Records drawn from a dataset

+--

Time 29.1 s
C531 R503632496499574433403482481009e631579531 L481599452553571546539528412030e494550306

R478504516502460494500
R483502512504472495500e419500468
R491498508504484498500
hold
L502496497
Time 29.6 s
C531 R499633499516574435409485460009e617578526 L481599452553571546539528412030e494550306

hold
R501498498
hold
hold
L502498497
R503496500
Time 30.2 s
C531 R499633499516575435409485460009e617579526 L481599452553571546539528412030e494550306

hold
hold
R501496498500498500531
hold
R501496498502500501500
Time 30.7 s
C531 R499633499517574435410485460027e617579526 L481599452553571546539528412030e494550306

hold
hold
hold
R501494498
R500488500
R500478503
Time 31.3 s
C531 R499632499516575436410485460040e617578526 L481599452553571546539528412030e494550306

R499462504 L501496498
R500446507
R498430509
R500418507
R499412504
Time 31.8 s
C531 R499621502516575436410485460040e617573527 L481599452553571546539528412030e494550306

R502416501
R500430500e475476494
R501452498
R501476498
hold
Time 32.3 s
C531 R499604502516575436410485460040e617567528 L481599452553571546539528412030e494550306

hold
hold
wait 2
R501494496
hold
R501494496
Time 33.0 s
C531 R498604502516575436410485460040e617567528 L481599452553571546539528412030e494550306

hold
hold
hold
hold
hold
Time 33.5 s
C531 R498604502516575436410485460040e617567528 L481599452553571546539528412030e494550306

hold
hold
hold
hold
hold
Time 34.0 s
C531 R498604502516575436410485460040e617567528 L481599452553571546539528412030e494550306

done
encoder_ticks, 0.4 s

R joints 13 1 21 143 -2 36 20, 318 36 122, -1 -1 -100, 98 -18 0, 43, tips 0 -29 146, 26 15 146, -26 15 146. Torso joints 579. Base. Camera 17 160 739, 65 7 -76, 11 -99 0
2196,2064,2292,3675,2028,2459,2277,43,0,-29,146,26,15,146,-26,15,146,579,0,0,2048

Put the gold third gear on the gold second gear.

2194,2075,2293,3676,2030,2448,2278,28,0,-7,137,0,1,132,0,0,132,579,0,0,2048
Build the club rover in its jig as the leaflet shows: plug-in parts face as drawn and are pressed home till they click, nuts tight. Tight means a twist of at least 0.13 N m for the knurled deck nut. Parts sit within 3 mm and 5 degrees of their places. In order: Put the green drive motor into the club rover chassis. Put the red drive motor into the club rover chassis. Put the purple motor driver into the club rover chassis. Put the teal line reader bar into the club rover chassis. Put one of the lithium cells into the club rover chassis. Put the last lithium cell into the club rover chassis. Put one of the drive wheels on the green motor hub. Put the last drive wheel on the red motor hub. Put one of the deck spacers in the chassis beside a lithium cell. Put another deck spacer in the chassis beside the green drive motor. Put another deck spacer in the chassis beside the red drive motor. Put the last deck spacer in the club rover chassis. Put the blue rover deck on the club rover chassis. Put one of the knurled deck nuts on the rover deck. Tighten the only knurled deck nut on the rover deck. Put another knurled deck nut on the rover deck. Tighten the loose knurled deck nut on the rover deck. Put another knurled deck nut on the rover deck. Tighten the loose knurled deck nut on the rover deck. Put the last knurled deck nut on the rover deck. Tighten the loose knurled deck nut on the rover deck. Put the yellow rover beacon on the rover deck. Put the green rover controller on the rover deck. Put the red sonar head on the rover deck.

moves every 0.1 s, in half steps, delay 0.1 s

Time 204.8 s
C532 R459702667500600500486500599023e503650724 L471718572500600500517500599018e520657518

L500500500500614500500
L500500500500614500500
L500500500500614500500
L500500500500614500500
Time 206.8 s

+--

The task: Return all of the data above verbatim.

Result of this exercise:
Time 29.1 s
C531 R503632496499574433403482481009e631579531 L481599452553571546539528412030e494550306

R478504516502460494500
R483502512504472495500e419500468
R491498508504484498500
hold
L502496497
Time 29.6 s
C531 R499633499516574435409485460009e617578526 L481599452553571546539528412030e494550306

hold
R501498498
hold
hold
L502498497
R503496500
Time 30.2 s
C531 R499633499516575435409485460009e617579526 L481599452553571546539528412030e494550306

hold
hold
R501496498500498500531
hold
R501496498502500501500
Time 30.7 s
C531 R499633499517574435410485460027e617579526 L481599452553571546539528412030e494550306

hold
hold
hold
R501494498
R500488500
R500478503
Time 31.3 s
C531 R499632499516575436410485460040e617578526 L481599452553571546539528412030e494550306

R499462504 L501496498
R500446507
R498430509
R500418507
R499412504
Time 31.8 s
C531 R499621502516575436410485460040e617573527 L481599452553571546539528412030e494550306

R502416501
R500430500e475476494
R501452498
R501476498
hold
Time 32.3 s
C531 R499604502516575436410485460040e617567528 L481599452553571546539528412030e494550306

hold
hold
wait 2
R501494496
hold
R501494496
Time 33.0 s
C531 R498604502516575436410485460040e617567528 L481599452553571546539528412030e494550306

hold
hold
hold
hold
hold
Time 33.5 s
C531 R498604502516575436410485460040e617567528 L481599452553571546539528412030e494550306

hold
hold
hold
hold
hold
Time 34.0 s
C531 R498604502516575436410485460040e617567528 L481599452553571546539528412030e494550306

done
encoder_ticks, 0.4 s

R joints 13 1 21 143 -2 36 20, 318 36 122, -1 -1 -100, 98 -18 0, 43, tips 0 -29 146, 26 15 146, -26 15 146. Torso joints 579. Base. Camera 17 160 739, 65 7 -76, 11 -99 0
2196,2064,2292,3675,2028,2459,2277,43,0,-29,146,26,15,146,-26,15,146,579,0,0,2048

Put the gold third gear on the gold second gear.

2194,2075,2293,3676,2030,2448,2278,28,0,-7,137,0,1,132,0,0,132,579,0,0,2048
Build the club rover in its jig as the leaflet shows: plug-in parts face as drawn and are pressed home till they click, nuts tight. Tight means a twist of at least 0.13 N m for the knurled deck nut. Parts sit within 3 mm and 5 degrees of their places. In order: Put the green drive motor into the club rover chassis. Put the red drive motor into the club rover chassis. Put the purple motor driver into the club rover chassis. Put the teal line reader bar into the club rover chassis. Put one of the lithium cells into the club rover chassis. Put the last lithium cell into the club rover chassis. Put one of the drive wheels on the green motor hub. Put the last drive wheel on the red motor hub. Put one of the deck spacers in the chassis beside a lithium cell. Put another deck spacer in the chassis beside the green drive motor. Put another deck spacer in the chassis beside the red drive motor. Put the last deck spacer in the club rover chassis. Put the blue rover deck on the club rover chassis. Put one of the knurled deck nuts on the rover deck. Tighten the only knurled deck nut on the rover deck. Put another knurled deck nut on the rover deck. Tighten the loose knurled deck nut on the rover deck. Put another knurled deck nut on the rover deck. Tighten the loose knurled deck nut on the rover deck. Put the last knurled deck nut on the rover deck. Tighten the loose knurled deck nut on the rover deck. Put the yellow rover beacon on the rover deck. Put the green rover controller on the rover deck. Put the red sonar head on the rover deck.

moves every 0.1 s, in half steps, delay 0.1 s

Time 204.8 s
C532 R459702667500600500486500599023e503650724 L471718572500600500517500599018e520657518

L500500500500614500500
L500500500500614500500
L500500500500614500500
L500500500500614500500
Time 206.8 s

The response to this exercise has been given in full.